• July 16, 2009

We have all seen the promotions — a free box of steak if you get your windshield replaced at a particular vendor.

Here’s the legal backdrop giving rise to the box of steaks: Minnesota law requires auto insurance. Minnesota law requires that auto insurers cover windshield replacement. Minnesota law provides that insureds are allowed to pick any auto glass vendor and the insurer must pay a competitive price for auto glass. Minnesota law forbids auto-glass vendors “from enticing policy holders with items of monetary value if their services are actually paid for by an insurer.”

So…it is okay to offer a box of steaks to customers, so long as the steaks are of no value or the customer is violating Minnesota law and driving without auto insurance?

On a related note, today the Minnesota Supreme Court released an opinion “limited to the question of whether anti-assignment clauses in automobile insurance policies can be read to bar post-loss assignments of proceeds for auto glass repair claims or the right of auto glass vendors to arbitrate disputes with insurers over those proceeds.”
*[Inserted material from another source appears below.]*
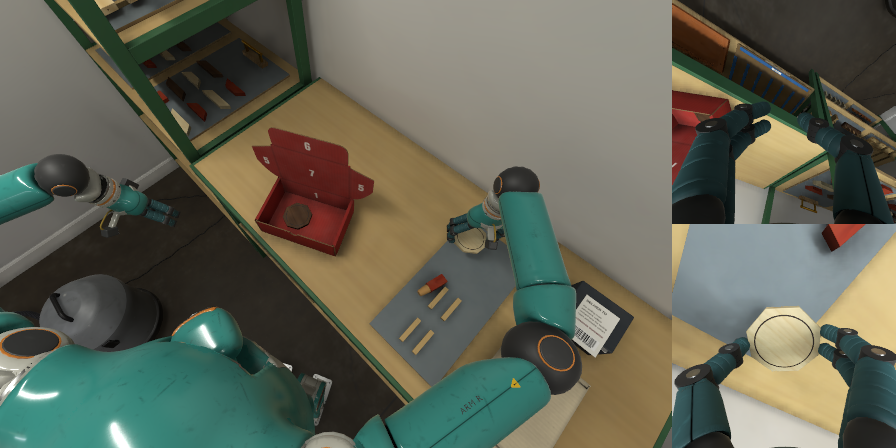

The Court concluded, “No,” or, more specifically, concluded that, “[T]he legislature intended for auto glass vendors to be able to arbitrate their shortpay claims against insurers.” That is, “because the statutory scheme removes the policyholder from the payment process for auto glass claims and requires disputes to be arbitrated, we hold that the anti-assignment clauses in the auto insurance policies do not preclude a policyholder’s assignment of post-loss proceeds to an auto glass vendor.”